Ancient Galactic Collision Unveils Milky Way’s Rotational Origin

Nearly 11 billion years ago, the Milky Way underwent a monumental collision that profoundly influenced its rotating stellar disk. This early cosmic encounter ignited powerful waves of star formation and significantly altered the galaxy’s structure. Utilizing advanced simulations alongside detailed observations of star clusters, astronomers are now piecing together the events of this turbulent epoch, revealing how massive mergers drive the evolution of galaxies, as reported in the Monthly Notices of the Royal Astronomical Society.

Decoding the Milky Way’s Disk and Its Rotation Emergence

The Milky Way’s disk resembles a vast, flattened swath of stars, including our sun, spinning at speeds exceeding 220 kilometers per second. For years, researchers have aimed to pinpoint when this ordered rotation, known as the galaxy’s spin-up, first took hold. Initially, stars followed erratic orbits, but eventually they began moving in a synchronized fashion, marking the disk’s establishment.

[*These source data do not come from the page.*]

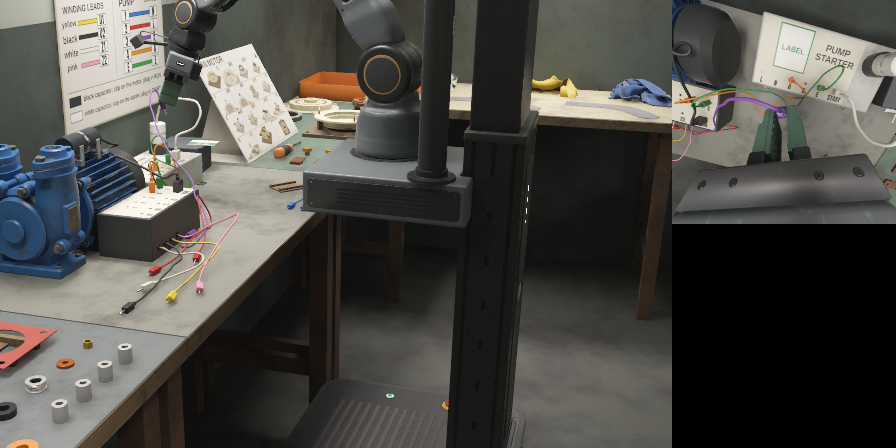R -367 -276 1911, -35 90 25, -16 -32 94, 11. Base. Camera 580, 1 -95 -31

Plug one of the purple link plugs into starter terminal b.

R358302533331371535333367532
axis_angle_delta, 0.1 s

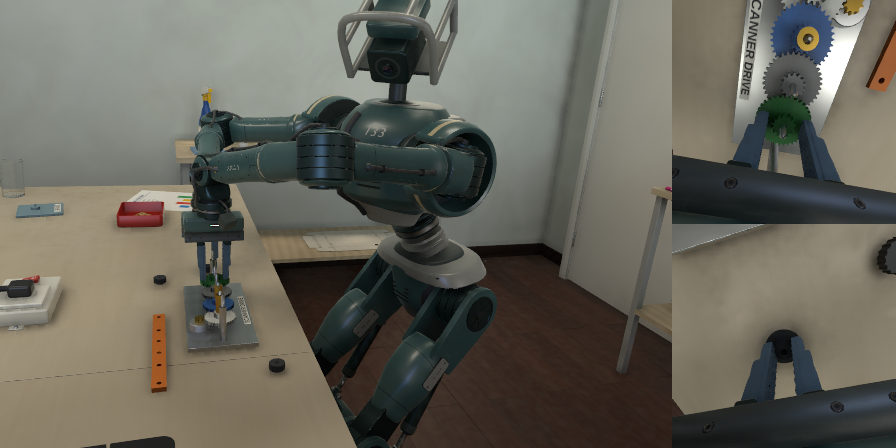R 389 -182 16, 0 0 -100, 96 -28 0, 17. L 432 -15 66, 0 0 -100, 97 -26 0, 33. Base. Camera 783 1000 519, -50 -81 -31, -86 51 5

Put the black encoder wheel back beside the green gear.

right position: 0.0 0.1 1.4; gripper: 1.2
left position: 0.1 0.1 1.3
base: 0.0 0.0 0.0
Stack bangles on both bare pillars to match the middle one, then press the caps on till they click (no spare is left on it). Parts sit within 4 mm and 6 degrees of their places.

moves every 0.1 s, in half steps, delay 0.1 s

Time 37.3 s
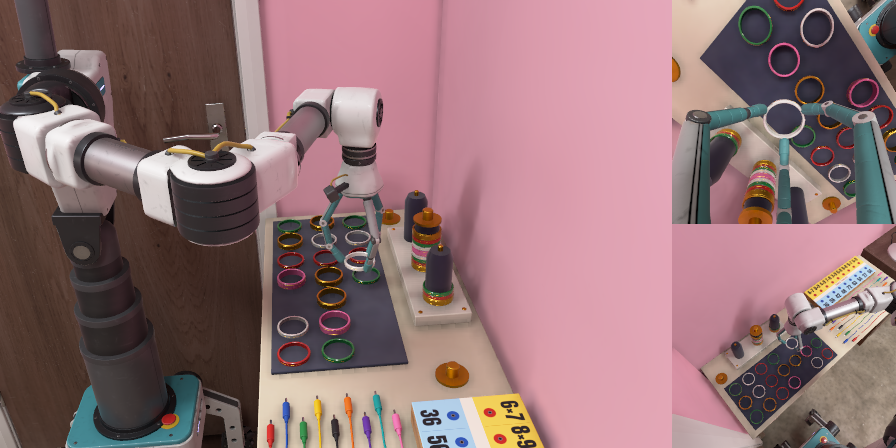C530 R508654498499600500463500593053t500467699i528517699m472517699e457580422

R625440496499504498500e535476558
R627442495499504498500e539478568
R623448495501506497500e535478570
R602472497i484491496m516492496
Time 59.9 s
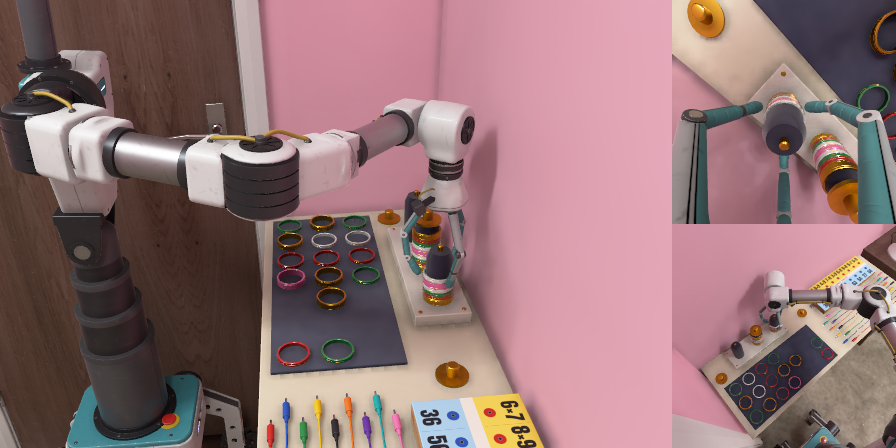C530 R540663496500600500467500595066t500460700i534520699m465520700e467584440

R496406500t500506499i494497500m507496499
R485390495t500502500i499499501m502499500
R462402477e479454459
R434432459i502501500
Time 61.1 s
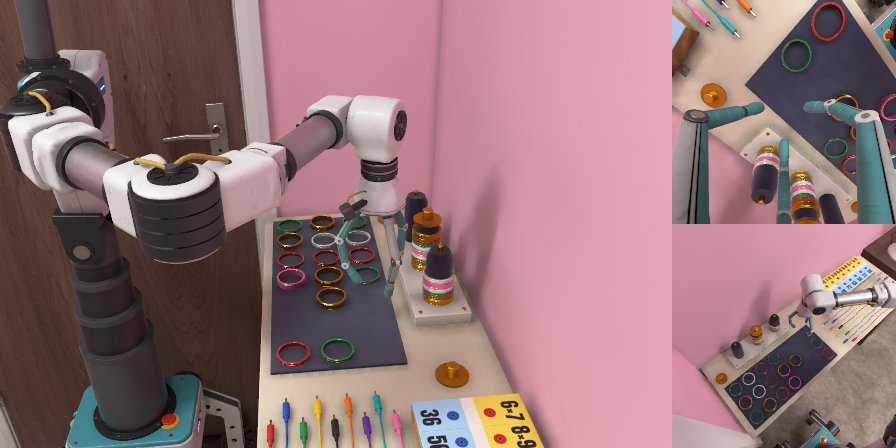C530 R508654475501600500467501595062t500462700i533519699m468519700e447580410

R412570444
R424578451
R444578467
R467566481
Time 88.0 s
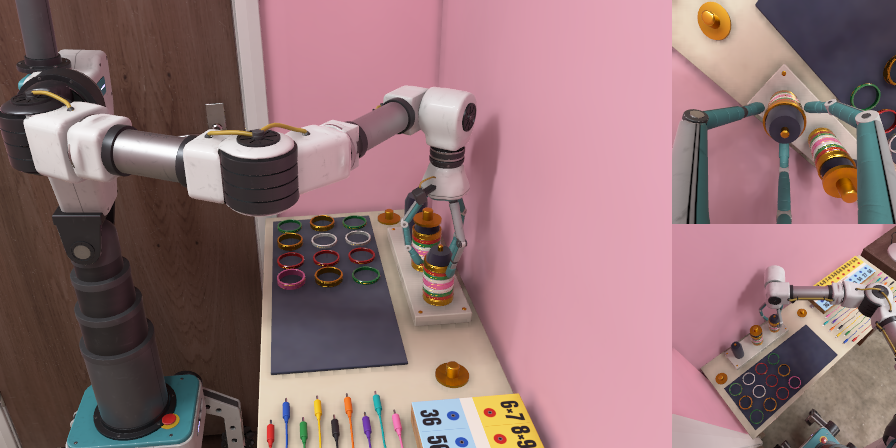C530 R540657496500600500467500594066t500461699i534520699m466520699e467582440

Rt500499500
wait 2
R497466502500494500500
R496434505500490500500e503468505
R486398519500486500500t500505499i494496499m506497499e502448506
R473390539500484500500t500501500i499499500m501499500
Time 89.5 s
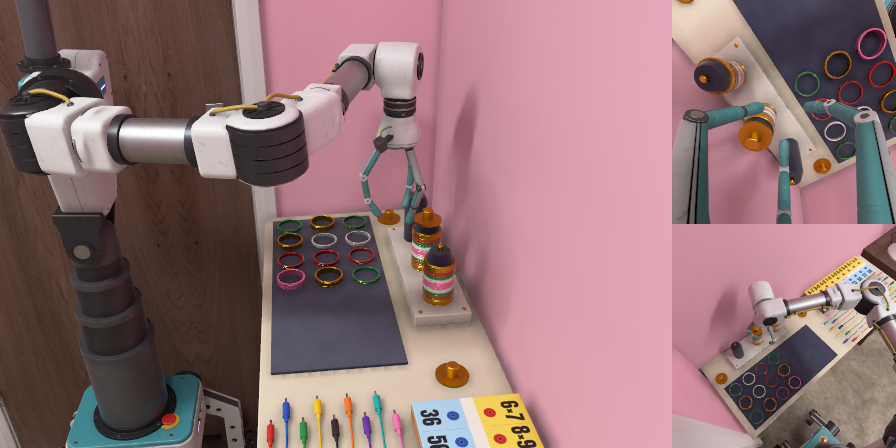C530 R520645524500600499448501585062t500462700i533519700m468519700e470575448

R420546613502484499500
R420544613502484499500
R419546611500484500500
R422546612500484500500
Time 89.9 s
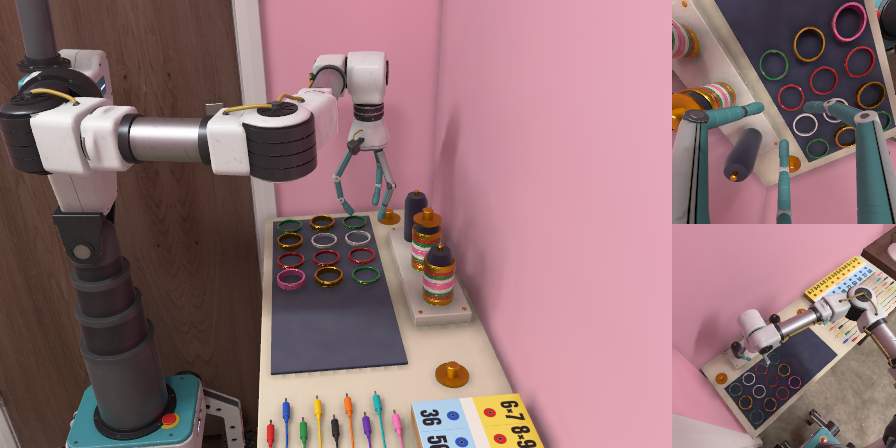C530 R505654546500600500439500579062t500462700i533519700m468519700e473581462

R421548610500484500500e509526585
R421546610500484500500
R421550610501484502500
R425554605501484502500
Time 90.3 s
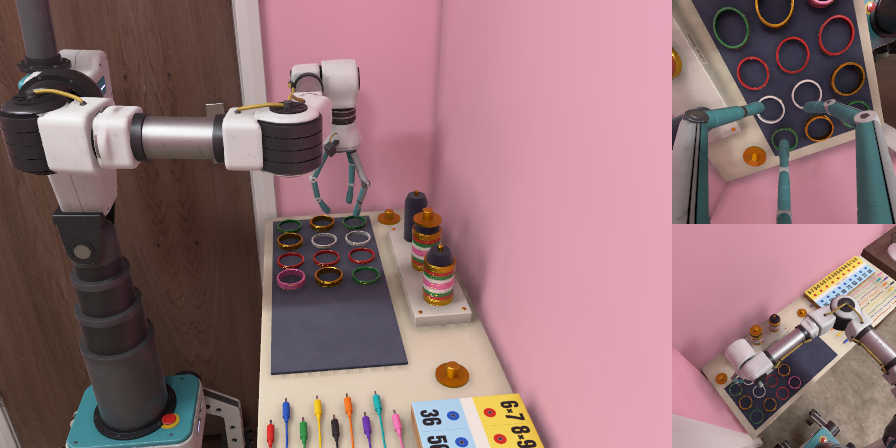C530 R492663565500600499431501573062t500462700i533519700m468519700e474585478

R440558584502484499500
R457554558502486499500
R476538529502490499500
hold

Despite its serene appearance today, the Milky Way’s infancy was marked by violence. Clues point to a dramatic merger with a smaller galaxy early in its lifetime. Data from the Gaia mission in 2018 uncovered a distinctive group of stars with peculiar trajectories, attributable to a massive event known as the Gaia, Sausage, Enceladus (GSE) collision. This upheaval disrupted the young galactic disk, erasing much of its initial layout and indicating that the current rotation is more a consequence of the disk’s recovery than its formation.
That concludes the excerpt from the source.